Masalah paling umum yang mengganggu tidur pada lansia termasuk meningkatnya kebutuhan untuk pergi ke toilet karena kandung kemih yang melemah, serta ketidaknyamanan fisik dan rasa sakit seperti radang sendi, kata Meadows.

Gangguan terkait tidur, misalnya sleep apnea dan sindrom kaki gelisah juga lebih sering terjadi pada lansia, menurut National Sleep Foundation.

4 dari 4 halaman

5. Tubuh Dapat Berfungsi dengan Baik meski Hanya Tidur Lima Jam

Meskipun benar bahwa beberapa individu tampak baik-baik saja meski hanya tidur sebentar, sebagian besar orang membutuhkan lebih banyak tidur. Menurut ulasan tahun 2017 di Sleep Medicine, durasi tidur yang lebih pendek dikaitkan dengan obesitas, diabetes, penyakit jantung, dan tekanan darah tinggi.

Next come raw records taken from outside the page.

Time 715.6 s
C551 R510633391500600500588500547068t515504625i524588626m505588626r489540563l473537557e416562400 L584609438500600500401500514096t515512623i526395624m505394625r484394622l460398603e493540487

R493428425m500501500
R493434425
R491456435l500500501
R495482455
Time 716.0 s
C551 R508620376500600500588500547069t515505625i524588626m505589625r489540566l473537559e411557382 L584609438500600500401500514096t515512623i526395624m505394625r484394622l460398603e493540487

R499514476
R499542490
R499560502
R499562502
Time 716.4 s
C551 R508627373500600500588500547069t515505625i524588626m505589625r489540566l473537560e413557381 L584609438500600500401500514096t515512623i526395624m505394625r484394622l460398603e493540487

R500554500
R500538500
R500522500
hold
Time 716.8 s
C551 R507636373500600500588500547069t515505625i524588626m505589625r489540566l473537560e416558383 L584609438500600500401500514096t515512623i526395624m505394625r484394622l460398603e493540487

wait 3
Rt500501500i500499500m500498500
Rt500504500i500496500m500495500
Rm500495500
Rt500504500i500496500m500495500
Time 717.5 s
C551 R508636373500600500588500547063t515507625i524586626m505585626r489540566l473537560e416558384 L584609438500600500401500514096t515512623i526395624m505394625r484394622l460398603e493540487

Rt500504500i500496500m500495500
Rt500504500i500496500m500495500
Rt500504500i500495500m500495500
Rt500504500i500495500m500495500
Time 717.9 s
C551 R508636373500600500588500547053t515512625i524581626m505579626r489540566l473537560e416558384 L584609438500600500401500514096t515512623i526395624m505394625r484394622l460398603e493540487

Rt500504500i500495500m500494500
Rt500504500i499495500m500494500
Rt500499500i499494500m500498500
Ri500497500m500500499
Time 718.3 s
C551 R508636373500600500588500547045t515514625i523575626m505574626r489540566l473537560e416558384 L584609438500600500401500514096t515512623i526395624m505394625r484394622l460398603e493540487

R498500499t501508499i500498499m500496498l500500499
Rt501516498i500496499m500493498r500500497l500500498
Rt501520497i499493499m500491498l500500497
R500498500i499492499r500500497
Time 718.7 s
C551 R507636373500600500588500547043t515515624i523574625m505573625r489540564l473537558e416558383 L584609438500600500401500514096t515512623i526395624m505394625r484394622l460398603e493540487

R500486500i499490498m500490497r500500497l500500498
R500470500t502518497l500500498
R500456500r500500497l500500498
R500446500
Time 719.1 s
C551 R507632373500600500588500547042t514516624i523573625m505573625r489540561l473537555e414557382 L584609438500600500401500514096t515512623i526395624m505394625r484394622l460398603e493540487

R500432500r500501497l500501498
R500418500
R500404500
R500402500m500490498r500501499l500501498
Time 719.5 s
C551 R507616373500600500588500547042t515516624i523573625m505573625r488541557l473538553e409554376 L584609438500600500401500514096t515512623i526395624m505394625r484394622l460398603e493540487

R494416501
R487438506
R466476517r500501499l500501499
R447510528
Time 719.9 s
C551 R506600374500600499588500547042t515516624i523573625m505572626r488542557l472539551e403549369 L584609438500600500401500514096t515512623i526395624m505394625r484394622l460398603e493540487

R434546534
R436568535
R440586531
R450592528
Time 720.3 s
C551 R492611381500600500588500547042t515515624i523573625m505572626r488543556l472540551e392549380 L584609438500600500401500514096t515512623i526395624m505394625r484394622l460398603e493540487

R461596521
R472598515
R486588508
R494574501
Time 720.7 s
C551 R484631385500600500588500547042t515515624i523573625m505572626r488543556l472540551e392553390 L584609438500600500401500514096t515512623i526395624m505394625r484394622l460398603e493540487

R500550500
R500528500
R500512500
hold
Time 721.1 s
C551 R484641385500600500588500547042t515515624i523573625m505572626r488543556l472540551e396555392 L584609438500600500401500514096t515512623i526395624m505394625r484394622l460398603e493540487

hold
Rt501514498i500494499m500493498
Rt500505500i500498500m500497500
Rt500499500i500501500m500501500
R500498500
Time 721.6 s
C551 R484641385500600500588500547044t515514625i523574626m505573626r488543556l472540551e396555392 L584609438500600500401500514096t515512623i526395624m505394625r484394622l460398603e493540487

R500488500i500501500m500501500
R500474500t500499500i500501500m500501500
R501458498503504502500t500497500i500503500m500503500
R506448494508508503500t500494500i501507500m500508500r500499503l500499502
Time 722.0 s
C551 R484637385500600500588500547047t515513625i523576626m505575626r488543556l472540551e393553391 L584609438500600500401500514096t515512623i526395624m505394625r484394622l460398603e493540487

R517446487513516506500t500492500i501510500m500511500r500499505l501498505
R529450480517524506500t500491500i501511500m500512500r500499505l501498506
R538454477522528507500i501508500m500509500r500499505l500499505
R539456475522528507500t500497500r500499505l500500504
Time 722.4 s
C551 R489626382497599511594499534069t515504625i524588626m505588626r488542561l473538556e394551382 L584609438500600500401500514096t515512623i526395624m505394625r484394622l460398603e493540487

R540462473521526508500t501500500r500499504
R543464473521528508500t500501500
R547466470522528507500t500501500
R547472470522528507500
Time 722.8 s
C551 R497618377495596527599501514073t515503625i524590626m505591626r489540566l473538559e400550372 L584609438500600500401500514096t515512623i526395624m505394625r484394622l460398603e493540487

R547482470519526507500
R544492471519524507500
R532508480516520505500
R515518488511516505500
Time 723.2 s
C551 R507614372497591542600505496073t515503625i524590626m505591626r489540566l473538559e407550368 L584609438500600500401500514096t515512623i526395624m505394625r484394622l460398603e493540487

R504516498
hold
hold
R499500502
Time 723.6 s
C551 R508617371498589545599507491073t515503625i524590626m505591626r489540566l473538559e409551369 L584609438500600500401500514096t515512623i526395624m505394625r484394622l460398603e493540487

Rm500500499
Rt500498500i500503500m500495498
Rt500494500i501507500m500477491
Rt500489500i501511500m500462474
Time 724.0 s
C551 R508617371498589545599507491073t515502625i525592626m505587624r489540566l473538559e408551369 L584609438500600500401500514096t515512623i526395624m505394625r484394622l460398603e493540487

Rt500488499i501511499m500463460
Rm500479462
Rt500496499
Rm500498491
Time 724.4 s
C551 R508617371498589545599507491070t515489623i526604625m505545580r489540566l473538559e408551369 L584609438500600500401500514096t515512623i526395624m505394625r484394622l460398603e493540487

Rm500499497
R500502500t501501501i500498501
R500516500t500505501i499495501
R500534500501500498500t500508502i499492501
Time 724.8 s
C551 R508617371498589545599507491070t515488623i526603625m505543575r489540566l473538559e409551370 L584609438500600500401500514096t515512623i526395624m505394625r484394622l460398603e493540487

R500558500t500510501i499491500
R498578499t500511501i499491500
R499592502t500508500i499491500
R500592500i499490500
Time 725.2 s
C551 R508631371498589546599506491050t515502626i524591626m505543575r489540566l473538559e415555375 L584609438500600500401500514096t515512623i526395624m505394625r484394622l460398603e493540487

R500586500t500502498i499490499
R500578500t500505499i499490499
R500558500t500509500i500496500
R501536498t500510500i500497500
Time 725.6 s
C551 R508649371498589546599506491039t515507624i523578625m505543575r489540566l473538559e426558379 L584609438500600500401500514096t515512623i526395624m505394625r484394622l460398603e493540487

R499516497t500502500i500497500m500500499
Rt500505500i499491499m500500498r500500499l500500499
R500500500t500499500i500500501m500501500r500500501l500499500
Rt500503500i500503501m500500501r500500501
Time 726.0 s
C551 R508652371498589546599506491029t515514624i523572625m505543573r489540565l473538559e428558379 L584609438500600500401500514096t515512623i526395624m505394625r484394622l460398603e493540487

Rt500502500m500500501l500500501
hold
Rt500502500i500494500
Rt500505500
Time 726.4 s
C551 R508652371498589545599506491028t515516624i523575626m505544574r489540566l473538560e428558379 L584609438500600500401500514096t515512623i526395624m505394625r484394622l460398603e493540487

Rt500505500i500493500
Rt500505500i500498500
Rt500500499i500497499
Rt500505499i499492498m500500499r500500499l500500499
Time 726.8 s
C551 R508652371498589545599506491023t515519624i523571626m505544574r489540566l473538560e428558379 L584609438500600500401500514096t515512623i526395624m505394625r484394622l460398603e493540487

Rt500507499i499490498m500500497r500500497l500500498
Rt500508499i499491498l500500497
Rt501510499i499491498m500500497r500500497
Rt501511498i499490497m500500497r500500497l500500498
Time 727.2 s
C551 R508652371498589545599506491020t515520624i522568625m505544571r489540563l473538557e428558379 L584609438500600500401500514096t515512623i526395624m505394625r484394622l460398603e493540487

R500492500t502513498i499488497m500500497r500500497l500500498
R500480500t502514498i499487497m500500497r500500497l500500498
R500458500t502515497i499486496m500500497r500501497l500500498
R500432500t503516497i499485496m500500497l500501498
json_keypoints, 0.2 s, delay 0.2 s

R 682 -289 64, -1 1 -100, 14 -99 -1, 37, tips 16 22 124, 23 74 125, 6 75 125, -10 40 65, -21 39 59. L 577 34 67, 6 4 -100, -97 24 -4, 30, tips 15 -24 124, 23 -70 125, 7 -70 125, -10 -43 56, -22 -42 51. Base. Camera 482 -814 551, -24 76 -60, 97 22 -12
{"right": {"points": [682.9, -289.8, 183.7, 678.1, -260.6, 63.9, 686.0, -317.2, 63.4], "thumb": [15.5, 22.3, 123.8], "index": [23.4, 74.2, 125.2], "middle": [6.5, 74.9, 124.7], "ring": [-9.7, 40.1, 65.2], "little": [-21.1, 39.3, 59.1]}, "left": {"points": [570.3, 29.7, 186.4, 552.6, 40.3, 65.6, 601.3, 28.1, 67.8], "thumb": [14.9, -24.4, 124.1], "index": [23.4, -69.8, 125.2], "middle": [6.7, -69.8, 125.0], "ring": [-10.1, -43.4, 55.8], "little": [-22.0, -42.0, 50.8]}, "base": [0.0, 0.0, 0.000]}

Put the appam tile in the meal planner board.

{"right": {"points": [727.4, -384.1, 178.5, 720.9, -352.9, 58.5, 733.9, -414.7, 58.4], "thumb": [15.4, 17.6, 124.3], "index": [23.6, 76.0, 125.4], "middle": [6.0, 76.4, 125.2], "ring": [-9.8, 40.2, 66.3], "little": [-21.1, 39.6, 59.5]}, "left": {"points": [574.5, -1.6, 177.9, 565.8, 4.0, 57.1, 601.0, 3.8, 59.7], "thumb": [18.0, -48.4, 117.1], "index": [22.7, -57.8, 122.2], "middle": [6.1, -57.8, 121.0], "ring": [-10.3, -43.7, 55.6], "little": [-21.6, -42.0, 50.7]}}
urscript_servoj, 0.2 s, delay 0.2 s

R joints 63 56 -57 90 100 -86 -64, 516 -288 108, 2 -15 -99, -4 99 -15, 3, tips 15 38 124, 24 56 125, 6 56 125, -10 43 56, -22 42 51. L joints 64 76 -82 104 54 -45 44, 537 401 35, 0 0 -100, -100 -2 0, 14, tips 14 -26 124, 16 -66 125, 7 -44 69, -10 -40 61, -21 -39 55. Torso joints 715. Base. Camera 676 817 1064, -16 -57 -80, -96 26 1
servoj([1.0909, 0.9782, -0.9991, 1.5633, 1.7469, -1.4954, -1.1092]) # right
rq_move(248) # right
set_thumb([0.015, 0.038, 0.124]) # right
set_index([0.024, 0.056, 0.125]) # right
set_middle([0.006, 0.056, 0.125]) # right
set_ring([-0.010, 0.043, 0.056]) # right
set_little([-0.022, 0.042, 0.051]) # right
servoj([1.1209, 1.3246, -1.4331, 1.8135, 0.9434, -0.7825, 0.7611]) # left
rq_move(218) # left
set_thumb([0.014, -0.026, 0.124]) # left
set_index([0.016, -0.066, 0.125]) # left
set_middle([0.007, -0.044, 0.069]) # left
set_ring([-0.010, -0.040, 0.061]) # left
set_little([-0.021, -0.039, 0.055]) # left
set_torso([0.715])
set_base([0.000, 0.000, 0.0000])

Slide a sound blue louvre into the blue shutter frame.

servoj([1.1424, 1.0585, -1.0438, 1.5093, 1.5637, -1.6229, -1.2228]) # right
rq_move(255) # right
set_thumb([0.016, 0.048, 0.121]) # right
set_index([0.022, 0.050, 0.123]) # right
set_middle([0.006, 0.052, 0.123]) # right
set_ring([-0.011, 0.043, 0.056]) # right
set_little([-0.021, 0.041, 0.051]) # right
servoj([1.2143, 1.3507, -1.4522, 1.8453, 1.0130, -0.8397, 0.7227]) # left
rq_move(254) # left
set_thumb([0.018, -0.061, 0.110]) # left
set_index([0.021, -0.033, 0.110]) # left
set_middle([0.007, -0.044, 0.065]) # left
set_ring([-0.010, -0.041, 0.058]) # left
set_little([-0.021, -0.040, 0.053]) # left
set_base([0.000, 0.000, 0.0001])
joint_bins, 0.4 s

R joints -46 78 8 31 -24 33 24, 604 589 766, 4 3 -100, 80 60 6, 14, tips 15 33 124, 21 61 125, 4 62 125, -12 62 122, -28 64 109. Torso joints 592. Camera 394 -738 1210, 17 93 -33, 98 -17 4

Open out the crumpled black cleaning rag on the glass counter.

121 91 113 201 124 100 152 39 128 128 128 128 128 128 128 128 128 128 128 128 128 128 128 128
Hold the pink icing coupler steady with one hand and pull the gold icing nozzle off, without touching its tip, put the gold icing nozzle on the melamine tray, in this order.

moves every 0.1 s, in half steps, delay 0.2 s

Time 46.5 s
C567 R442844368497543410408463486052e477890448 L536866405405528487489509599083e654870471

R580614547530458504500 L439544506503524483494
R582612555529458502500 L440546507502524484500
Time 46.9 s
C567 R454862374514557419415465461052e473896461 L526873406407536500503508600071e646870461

Namun, para ilmuwan telah menemukan dua mutasi genetik yang memungkinkan individu untuk dapat tidur lebih singkat secara alami tanpa mengalami dampak kesehatan akibat kurang tidur. Meskipun demikian, mutasi ini jarang terjadi, dan kebanyakan orang membutuhkan waktu tidur lebih dari lima jam.

"Karena kebutuhan tidur biologis tertanam dalam gen, penting untuk dicatat bahwa seseorang tidak dapat mengubah dan mengontrol berapa banyak tidur yang dibutuhkan," jelas Meadows.

"Sangat penting untuk mengidentifikasi kebutuhan tidur seseorang, karena memenuhi kebutuhan ini sangat penting guna menjaga kesehatan yang baik."

6. Mendengkur Tidak Berbahaya

Dengkuran ringan sesekali mungkin tidak berbahaya, tetapi dengkuran keras yang terjadi secara konsisten merupakan gejala apnea tidur obstruktif (OSA), suatu kondisi di mana orang mengalami jeda napas atau pernapasan dangkal saat tidur.

Selain menjengkelkan bagi pasangan tidur, OSA dapat menyebabkan berbagai komplikasi serius, seperti penyakit kardiovaskular, gagal jantung serta stroke, menurut situs Mayo Clinic. Jika Anda sering mendengkur dengan keras, konsultasikan dengan dokter untuk mendapatkan pemecahan masalah.